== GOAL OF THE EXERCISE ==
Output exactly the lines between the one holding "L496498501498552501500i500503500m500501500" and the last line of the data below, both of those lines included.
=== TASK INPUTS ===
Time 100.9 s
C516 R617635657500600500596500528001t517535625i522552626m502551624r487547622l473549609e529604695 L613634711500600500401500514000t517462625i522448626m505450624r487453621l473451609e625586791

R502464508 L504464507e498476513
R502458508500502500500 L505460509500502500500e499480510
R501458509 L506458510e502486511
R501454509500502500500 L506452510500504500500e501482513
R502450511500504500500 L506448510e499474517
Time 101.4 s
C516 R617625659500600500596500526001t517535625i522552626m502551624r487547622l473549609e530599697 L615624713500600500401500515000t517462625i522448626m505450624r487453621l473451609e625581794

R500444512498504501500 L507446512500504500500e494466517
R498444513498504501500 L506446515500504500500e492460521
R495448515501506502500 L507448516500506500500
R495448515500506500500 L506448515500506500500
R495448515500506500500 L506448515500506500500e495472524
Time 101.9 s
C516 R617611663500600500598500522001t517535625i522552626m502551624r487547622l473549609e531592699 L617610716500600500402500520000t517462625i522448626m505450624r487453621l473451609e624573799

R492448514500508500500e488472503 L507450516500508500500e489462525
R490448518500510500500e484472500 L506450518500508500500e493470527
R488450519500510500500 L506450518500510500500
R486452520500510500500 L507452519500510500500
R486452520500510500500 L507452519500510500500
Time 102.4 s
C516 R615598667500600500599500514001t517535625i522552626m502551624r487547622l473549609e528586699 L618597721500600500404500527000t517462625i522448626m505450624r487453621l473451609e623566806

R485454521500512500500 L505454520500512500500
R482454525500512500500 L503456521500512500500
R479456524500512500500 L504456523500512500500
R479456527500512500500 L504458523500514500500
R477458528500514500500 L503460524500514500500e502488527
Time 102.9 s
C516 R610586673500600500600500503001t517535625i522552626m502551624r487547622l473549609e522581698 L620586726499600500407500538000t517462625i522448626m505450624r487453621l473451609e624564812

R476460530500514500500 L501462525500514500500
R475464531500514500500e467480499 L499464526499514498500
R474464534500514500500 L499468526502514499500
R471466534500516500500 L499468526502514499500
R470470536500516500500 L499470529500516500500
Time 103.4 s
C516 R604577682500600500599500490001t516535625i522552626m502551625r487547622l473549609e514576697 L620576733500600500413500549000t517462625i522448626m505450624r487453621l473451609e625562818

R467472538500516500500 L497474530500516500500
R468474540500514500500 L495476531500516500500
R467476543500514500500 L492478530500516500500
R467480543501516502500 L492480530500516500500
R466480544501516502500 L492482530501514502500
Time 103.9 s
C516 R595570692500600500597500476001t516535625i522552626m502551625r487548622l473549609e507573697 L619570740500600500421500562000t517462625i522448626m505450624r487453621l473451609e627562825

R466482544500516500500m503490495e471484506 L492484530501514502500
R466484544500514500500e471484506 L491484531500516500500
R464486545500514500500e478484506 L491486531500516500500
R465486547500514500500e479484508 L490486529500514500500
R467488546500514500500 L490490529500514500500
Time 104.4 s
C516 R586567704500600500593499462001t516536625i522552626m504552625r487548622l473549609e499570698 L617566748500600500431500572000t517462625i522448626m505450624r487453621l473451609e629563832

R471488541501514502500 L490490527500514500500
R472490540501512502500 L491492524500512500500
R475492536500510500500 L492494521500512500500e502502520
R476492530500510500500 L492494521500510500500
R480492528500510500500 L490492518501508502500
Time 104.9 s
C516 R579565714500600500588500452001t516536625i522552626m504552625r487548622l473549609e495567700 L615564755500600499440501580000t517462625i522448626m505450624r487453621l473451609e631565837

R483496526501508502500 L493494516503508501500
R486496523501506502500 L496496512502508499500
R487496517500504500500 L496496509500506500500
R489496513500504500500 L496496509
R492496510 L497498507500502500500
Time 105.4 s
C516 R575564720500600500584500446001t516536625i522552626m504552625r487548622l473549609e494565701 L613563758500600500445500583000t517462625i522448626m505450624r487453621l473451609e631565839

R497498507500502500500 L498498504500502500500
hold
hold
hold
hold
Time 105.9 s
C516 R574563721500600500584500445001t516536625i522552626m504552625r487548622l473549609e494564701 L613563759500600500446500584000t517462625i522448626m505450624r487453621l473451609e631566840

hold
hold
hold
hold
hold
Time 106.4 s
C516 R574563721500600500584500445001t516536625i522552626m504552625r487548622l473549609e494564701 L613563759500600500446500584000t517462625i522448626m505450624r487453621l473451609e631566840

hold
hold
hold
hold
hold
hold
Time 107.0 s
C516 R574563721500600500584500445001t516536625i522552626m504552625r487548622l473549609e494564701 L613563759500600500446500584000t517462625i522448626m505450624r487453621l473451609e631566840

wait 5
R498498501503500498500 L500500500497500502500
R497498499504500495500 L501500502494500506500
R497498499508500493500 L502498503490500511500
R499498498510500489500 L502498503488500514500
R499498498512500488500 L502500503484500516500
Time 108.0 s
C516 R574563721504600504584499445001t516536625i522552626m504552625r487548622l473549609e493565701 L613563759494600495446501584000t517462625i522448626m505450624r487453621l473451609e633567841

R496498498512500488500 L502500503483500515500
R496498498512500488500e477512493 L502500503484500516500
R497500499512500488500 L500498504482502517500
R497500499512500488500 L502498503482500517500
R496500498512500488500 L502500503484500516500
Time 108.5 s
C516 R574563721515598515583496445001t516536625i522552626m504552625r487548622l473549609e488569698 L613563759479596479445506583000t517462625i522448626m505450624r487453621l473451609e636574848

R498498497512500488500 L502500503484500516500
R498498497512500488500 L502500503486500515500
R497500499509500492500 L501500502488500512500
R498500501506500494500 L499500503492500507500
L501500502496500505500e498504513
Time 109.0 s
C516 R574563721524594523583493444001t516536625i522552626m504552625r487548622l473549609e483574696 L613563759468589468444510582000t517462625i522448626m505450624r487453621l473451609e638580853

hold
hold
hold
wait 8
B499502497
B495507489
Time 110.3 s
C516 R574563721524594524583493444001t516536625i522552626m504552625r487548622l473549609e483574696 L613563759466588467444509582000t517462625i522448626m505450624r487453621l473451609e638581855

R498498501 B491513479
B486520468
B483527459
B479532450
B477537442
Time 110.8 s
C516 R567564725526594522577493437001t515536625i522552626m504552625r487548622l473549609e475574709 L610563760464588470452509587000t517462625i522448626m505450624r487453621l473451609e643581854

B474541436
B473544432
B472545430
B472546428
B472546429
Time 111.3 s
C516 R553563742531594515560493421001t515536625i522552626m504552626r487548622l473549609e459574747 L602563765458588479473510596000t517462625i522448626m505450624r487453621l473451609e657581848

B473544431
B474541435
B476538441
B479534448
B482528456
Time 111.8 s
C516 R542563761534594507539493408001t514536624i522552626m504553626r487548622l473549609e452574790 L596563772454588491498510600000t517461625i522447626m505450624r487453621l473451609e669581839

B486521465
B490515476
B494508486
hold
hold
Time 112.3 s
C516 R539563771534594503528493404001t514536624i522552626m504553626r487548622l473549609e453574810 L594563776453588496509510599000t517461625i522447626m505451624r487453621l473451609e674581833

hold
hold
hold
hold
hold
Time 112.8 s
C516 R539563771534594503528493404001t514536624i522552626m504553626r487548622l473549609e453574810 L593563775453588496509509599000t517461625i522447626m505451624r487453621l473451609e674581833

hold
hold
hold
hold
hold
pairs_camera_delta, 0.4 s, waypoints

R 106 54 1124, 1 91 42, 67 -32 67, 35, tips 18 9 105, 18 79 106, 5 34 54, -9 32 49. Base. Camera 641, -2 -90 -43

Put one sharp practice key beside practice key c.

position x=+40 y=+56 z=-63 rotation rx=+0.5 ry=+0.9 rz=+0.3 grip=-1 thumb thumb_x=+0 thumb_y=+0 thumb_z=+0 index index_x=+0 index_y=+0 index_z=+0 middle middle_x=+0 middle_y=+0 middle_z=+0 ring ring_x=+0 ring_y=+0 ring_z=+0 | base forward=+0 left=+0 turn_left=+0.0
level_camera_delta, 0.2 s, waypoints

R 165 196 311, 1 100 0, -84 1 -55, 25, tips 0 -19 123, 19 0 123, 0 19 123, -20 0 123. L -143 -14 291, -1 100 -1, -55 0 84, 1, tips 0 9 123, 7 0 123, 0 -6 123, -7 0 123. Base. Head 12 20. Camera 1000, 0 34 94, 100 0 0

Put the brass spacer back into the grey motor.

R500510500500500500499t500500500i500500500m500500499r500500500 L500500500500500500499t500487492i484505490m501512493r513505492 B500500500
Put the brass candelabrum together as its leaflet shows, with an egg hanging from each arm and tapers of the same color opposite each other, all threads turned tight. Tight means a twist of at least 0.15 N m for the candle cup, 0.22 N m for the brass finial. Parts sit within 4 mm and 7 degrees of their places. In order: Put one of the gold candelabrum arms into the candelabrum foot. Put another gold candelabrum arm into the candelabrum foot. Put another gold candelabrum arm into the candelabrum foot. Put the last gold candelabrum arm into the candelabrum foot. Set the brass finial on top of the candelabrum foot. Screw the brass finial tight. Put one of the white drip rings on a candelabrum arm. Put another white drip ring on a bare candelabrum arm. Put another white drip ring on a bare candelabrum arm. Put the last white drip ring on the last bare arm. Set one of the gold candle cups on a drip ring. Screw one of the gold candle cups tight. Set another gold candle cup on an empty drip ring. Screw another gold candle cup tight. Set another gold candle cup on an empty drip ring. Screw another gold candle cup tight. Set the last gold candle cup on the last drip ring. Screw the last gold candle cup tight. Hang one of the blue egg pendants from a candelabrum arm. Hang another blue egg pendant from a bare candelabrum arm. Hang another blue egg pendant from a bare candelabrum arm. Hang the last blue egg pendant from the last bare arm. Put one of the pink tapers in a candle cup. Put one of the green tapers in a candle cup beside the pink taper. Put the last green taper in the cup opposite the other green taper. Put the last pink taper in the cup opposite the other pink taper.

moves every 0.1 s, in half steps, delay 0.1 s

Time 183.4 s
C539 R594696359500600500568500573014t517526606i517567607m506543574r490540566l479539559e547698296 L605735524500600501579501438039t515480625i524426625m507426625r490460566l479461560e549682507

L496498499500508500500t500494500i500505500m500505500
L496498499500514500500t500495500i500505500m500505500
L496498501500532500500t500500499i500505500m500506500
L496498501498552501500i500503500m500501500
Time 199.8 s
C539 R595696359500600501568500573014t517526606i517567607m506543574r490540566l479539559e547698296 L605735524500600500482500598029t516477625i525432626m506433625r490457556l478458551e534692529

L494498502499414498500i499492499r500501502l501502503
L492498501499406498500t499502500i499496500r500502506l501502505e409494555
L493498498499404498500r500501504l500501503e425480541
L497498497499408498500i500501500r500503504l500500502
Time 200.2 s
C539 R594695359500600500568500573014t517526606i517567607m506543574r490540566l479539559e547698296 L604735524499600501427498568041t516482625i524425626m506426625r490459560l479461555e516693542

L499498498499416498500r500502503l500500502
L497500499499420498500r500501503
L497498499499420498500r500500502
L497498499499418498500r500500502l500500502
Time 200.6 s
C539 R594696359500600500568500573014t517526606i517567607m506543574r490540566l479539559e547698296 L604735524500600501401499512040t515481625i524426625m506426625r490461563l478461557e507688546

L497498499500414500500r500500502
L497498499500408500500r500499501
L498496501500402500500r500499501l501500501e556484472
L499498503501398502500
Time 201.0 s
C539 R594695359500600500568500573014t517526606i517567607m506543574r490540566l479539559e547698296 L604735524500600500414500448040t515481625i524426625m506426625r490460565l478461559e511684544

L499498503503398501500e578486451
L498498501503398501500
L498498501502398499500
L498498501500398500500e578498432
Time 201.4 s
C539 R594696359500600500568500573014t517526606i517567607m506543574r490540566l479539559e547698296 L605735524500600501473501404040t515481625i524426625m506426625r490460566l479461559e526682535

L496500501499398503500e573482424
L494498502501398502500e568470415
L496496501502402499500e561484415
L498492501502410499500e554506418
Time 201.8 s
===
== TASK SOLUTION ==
L496498501498552501500i500503500m500501500
Time 199.8 s
C539 R595696359500600501568500573014t517526606i517567607m506543574r490540566l479539559e547698296 L605735524500600500482500598029t516477625i525432626m506433625r490457556l478458551e534692529

L494498502499414498500i499492499r500501502l501502503
L492498501499406498500t499502500i499496500r500502506l501502505e409494555
L493498498499404498500r500501504l500501503e425480541
L497498497499408498500i500501500r500503504l500500502
Time 200.2 s
C539 R594695359500600500568500573014t517526606i517567607m506543574r490540566l479539559e547698296 L604735524499600501427498568041t516482625i524425626m506426625r490459560l479461555e516693542

L499498498499416498500r500502503l500500502
L497500499499420498500r500501503
L497498499499420498500r500500502
L497498499499418498500r500500502l500500502
Time 200.6 s
C539 R594696359500600500568500573014t517526606i517567607m506543574r490540566l479539559e547698296 L604735524500600501401499512040t515481625i524426625m506426625r490461563l478461557e507688546

L497498499500414500500r500500502
L497498499500408500500r500499501
L498496501500402500500r500499501l501500501e556484472
L499498503501398502500
Time 201.0 s
C539 R594695359500600500568500573014t517526606i517567607m506543574r490540566l479539559e547698296 L604735524500600500414500448040t515481625i524426625m506426625r490460565l478461559e511684544

L499498503503398501500e578486451
L498498501503398501500
L498498501502398499500
L498498501500398500500e578498432
Time 201.4 s
C539 R594696359500600500568500573014t517526606i517567607m506543574r490540566l479539559e547698296 L605735524500600501473501404040t515481625i524426625m506426625r490460566l479461559e526682535

L496500501499398503500e573482424
L494498502501398502500e568470415
L496496501502402499500e561484415
L498492501502410499500e554506418
Time 201.8 s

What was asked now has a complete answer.